According to the evolution of the MOE for %C = 10%, we observe that:
1) the MOEs for each particle size are maximum when the reinforcement is P20/C10;
2) the optimal value is obtained for the loading P20/C10 of grain size 0.63 mm;
3) for P20/C10 loads the MOE decreases when the particle size increases;
4) the evolution of the MOE as a function of the particle size is not the same for all formulations (parabolic at P10/C10 and monotonic at P20/C10);
5) the evolution of the MOE as a function of the palm kernel charge rate is parabolic (convex) for each particle size.
However, similarities between the two developments are observed. In fact, the MOEs for each particle size are maximum when the reinforcement is equal to 30% (%x + %y). By fixing the particle size and the charge rate of one of the hulls, we note that the evolution of the MOE is parabolic (convex).
It is also observed divergences of the two evolutions. For %P = 10% the peak is obtained for the particle size of 2.5 mm, while for %C = 10% the peak is obtained for the particle size of 0.63 mm. On the other hand, unlike the first evolution where for a 30% reinforcement (P10/C20) the evolution is random, in the second evolution (P20/C10) the MOE decreases when the particle size increases.
In the evolution of resilience Figure 10(c) we find that:
The resilience is highest for loads with small particle sizes (0.63 mm), thus verifying Hall-Petch relationship which summarizes that the strength is inversely proportional to the particle size, the refinement of the particles created more grain boundaries that provided sufficient capacity to resist the applied stress   .
For each particle size, the resilience is highest for the P10/C10 formulation and the peak is reached for the P10/C10 sample with a grain size of 0.63 mm. This result shows us that the material is highly resistant to shock when it is lightly loaded.
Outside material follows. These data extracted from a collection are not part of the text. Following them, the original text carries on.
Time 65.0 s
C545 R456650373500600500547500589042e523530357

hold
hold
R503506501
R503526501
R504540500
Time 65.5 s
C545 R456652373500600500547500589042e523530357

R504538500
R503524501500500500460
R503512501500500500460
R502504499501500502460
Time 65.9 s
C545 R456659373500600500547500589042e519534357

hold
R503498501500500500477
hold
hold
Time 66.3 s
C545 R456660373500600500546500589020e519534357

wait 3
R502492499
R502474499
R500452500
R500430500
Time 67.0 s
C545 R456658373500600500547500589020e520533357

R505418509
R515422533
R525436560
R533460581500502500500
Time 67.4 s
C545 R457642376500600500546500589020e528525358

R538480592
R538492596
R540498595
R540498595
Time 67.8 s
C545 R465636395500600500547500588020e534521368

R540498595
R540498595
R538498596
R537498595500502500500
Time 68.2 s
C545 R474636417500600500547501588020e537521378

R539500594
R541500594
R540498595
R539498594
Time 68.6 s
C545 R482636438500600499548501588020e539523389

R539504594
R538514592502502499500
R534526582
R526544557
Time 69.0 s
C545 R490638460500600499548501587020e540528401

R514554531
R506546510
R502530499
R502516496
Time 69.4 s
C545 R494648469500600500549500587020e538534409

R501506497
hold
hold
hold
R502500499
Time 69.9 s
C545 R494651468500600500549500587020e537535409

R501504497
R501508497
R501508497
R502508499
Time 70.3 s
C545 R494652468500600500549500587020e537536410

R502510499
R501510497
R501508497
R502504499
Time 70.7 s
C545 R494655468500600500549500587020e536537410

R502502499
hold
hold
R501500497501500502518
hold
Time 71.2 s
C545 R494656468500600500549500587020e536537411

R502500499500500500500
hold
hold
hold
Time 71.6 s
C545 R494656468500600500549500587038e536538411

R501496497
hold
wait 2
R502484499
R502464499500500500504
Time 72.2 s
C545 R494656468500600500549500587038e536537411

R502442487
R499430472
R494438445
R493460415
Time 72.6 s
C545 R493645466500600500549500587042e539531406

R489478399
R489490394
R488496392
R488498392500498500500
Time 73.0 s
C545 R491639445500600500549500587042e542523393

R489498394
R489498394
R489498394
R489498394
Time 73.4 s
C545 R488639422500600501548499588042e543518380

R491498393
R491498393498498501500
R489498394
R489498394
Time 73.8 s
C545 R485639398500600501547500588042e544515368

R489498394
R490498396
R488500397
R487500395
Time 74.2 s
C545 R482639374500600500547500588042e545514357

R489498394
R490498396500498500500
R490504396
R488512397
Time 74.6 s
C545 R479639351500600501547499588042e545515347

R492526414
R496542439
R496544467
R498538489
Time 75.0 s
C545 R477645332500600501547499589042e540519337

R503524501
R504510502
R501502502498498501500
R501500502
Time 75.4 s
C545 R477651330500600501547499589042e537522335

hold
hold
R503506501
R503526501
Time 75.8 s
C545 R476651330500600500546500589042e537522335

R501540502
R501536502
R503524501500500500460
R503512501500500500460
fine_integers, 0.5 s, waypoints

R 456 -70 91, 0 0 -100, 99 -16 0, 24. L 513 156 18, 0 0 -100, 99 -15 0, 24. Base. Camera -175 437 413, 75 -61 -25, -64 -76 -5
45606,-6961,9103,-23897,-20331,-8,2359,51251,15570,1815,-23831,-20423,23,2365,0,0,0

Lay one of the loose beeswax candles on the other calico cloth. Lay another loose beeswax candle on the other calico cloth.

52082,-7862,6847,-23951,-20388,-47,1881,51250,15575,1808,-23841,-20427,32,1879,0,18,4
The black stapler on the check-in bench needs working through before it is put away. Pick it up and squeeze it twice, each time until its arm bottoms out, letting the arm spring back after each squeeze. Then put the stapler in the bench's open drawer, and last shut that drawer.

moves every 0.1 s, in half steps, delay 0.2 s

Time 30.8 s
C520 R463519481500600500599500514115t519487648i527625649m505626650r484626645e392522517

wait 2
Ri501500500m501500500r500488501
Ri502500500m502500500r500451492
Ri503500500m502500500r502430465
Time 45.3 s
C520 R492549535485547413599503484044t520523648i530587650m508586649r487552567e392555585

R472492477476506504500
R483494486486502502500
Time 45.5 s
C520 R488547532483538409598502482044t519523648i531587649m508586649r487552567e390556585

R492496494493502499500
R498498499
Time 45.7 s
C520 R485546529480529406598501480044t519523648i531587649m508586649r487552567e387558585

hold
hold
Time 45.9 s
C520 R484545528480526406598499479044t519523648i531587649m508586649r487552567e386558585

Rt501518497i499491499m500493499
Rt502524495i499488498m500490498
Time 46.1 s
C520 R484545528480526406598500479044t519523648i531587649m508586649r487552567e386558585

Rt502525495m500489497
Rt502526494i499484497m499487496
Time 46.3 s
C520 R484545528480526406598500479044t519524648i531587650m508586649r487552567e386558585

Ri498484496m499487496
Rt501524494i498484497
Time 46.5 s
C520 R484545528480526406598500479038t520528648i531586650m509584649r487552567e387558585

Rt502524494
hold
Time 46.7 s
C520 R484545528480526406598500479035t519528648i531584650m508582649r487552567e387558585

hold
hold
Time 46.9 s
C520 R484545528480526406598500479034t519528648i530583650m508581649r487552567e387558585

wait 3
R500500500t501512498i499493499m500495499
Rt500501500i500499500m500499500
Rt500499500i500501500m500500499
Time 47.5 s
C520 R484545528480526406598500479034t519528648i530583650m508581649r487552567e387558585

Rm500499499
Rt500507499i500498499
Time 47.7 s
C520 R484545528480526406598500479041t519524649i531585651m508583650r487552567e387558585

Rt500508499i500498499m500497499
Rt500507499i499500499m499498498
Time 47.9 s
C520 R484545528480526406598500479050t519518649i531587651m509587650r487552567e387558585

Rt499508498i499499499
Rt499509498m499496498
The aim of this article is to develop and characterize a hybrid composite material with two particles of the same size. In this investigation, we looked at hybrid composite materials reinforced with coconut hulls and palm nut hulls. The matrix used for the manufacture of this material is polyester which is very often used for the production of hybrid composite materials. Mechanical analysis allowed us to determine the MOE elasticity modulus by the 3 points flexion test, and to obtain the fracture energy by the resilience test which allowed us to verify the principles of Hall-Petch’s law. The salient results of this study are: 1) the humidity is very high when the particles have a large particle size; 2) The water absorption rate of the test pieces is high when the reinforcement rate is high; 3) the density is overstated only for the P20/C10 samples; 4) the resilience is higher for the lowest charge rate P10/C10 and for the lowest particle size (0.63 mm); 5) the Modulus of Elasticity MOE is the highest when the reinforcement rate is equal to 30%. The comparative MOE study found that the behavior of palm kernel hulls in the hybrid composite is different from that of coconut hulls. This observation makes it possible to obtain precise combinations and formulations which could prove decisive and profitable for specific applications.
The authors of this article would like to thank the people of the city of Edea for their assistance in harvesting the coconut fruit. They also express their gratitude for the service rendered to the inhabitants of the city of Bandja by Bafang in the West region of Cameroon, who participated in the harvesting of palm nuts.